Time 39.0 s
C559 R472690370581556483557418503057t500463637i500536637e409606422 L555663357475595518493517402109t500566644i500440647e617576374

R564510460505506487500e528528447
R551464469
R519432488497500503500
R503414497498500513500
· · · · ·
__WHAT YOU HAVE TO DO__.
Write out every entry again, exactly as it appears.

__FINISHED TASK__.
Time 39.0 s
C559 R472690370581556483557418503057t500463637i500536637e409606422 L555663357475595518493517402109t500566644i500440647e617576374

R564510460505506487500e528528447
R551464469
R519432488497500503500
R503414497498500513500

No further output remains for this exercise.